QM/QM2 Calculation

Objective

The objective of this tutorial is to create an input file for QM/QM2 calculation. In this example you will define a catalytic center as the bound ligand, residue 263, and a second region containing atoms within 5 Å of the catalytic center. You will then set a high-level QM method for the catalytic center region and a lower-level QM (QM2) method to treat the other atoms. All C-alpha atoms will be constrained for optimization.

It is recommended to first visit the QM-only calculation workflow since it provides a more basic understanding of the QMzyme workflow.
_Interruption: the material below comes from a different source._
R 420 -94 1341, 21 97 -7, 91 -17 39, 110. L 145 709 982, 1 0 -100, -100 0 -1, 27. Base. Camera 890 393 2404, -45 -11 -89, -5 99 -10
You can find it here.

This workflow allows you to:

  • Create QM/QM2 input file using QMzyme.

In this specific example, we are using ketosteroid isomerase (KSI) as the model system. The structure for KSI is obtained from the PDB 1OH0 and MM-minimized prior to this tutorial. We will utilize it to create an input file for ORCA for geometry optimization and frequency calculation.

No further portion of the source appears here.